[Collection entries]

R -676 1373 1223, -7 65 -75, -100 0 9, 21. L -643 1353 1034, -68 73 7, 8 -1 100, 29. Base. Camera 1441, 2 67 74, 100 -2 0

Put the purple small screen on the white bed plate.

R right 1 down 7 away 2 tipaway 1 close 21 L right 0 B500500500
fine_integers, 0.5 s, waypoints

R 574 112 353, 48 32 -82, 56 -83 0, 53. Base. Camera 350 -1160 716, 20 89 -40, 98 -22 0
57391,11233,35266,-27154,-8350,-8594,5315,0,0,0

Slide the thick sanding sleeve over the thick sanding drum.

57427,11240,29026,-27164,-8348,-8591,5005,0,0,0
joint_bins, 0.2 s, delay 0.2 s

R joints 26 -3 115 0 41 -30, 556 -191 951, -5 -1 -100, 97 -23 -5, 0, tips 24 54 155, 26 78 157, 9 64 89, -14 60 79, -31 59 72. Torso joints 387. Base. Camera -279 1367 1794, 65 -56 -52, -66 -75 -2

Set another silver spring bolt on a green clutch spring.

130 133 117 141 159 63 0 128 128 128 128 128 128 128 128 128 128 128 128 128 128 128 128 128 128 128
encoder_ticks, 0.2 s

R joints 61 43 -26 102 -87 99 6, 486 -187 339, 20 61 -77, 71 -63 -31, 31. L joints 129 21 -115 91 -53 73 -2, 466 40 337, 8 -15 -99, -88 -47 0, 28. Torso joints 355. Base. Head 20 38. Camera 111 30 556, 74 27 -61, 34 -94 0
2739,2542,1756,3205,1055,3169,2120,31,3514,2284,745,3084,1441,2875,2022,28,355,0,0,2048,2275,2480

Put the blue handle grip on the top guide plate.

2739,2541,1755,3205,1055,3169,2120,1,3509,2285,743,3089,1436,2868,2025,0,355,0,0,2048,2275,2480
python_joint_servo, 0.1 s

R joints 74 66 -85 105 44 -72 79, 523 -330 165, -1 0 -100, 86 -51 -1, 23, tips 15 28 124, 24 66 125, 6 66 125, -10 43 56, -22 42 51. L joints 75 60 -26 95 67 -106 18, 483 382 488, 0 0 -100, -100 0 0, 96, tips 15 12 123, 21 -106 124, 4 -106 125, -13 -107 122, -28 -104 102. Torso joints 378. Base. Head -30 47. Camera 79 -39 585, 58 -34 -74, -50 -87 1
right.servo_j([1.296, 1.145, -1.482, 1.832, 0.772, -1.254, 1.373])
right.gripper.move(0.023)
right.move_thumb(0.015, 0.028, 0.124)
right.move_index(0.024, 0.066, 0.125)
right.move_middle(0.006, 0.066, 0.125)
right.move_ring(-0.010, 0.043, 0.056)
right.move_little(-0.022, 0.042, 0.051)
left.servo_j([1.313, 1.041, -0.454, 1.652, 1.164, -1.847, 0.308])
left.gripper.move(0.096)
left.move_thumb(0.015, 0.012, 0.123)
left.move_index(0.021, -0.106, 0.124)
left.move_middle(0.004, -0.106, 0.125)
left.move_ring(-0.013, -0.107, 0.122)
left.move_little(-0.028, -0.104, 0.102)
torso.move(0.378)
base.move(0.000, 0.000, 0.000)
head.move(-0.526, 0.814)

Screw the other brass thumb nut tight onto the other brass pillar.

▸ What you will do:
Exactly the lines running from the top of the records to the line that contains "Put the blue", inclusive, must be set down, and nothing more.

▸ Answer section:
R -676 1373 1223, -7 65 -75, -100 0 9, 21. L -643 1353 1034, -68 73 7, 8 -1 100, 29. Base. Camera 1441, 2 67 74, 100 -2 0

Put the purple small screen on the white bed plate.

R right 1 down 7 away 2 tipaway 1 close 21 L right 0 B500500500
fine_integers, 0.5 s, waypoints

R 574 112 353, 48 32 -82, 56 -83 0, 53. Base. Camera 350 -1160 716, 20 89 -40, 98 -22 0
57391,11233,35266,-27154,-8350,-8594,5315,0,0,0

Slide the thick sanding sleeve over the thick sanding drum.

57427,11240,29026,-27164,-8348,-8591,5005,0,0,0
joint_bins, 0.2 s, delay 0.2 s

R joints 26 -3 115 0 41 -30, 556 -191 951, -5 -1 -100, 97 -23 -5, 0, tips 24 54 155, 26 78 157, 9 64 89, -14 60 79, -31 59 72. Torso joints 387. Base. Camera -279 1367 1794, 65 -56 -52, -66 -75 -2

Set another silver spring bolt on a green clutch spring.

130 133 117 141 159 63 0 128 128 128 128 128 128 128 128 128 128 128 128 128 128 128 128 128 128 128
encoder_ticks, 0.2 s

R joints 61 43 -26 102 -87 99 6, 486 -187 339, 20 61 -77, 71 -63 -31, 31. L joints 129 21 -115 91 -53 73 -2, 466 40 337, 8 -15 -99, -88 -47 0, 28. Torso joints 355. Base. Head 20 38. Camera 111 30 556, 74 27 -61, 34 -94 0
2739,2542,1756,3205,1055,3169,2120,31,3514,2284,745,3084,1441,2875,2022,28,355,0,0,2048,2275,2480

Put the blue handle grip on the top guide plate.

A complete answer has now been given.